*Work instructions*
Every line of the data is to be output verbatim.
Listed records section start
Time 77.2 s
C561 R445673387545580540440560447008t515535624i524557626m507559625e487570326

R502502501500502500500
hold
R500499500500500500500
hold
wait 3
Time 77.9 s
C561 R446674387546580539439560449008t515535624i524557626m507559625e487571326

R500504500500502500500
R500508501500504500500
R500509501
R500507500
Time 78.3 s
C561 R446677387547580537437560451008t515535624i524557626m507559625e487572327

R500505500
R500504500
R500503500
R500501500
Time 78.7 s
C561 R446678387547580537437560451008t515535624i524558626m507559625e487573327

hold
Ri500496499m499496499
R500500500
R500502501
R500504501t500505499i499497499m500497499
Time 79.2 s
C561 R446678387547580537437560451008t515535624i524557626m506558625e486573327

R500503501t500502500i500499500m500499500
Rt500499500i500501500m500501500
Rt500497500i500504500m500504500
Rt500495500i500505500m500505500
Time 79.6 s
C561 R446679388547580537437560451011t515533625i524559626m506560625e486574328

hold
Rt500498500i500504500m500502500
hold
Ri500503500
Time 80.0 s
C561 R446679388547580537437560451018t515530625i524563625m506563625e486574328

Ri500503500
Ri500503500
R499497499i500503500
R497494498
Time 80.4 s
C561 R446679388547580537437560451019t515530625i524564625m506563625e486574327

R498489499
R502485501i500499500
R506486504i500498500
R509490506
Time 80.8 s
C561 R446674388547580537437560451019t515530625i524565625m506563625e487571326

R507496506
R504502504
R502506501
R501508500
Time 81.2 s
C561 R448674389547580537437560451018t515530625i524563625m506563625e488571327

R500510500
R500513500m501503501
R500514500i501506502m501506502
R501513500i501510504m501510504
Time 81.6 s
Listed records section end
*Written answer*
Time 77.2 s
C561 R445673387545580540440560447008t515535624i524557626m507559625e487570326

R502502501500502500500
hold
R500499500500500500500
hold
wait 3
Time 77.9 s
C561 R446674387546580539439560449008t515535624i524557626m507559625e487571326

R500504500500502500500
R500508501500504500500
R500509501
R500507500
Time 78.3 s
C561 R446677387547580537437560451008t515535624i524557626m507559625e487572327

R500505500
R500504500
R500503500
R500501500
Time 78.7 s
C561 R446678387547580537437560451008t515535624i524558626m507559625e487573327

hold
Ri500496499m499496499
R500500500
R500502501
R500504501t500505499i499497499m500497499
Time 79.2 s
C561 R446678387547580537437560451008t515535624i524557626m506558625e486573327

R500503501t500502500i500499500m500499500
Rt500499500i500501500m500501500
Rt500497500i500504500m500504500
Rt500495500i500505500m500505500
Time 79.6 s
C561 R446679388547580537437560451011t515533625i524559626m506560625e486574328

hold
Rt500498500i500504500m500502500
hold
Ri500503500
Time 80.0 s
C561 R446679388547580537437560451018t515530625i524563625m506563625e486574328

Ri500503500
Ri500503500
R499497499i500503500
R497494498
Time 80.4 s
C561 R446679388547580537437560451019t515530625i524564625m506563625e486574327

R498489499
R502485501i500499500
R506486504i500498500
R509490506
Time 80.8 s
C561 R446674388547580537437560451019t515530625i524565625m506563625e487571326

R507496506
R504502504
R502506501
R501508500
Time 81.2 s
C561 R448674389547580537437560451018t515530625i524563625m506563625e488571327

R500510500
R500513500m501503501
R500514500i501506502m501506502
R501513500i501510504m501510504
Time 81.6 s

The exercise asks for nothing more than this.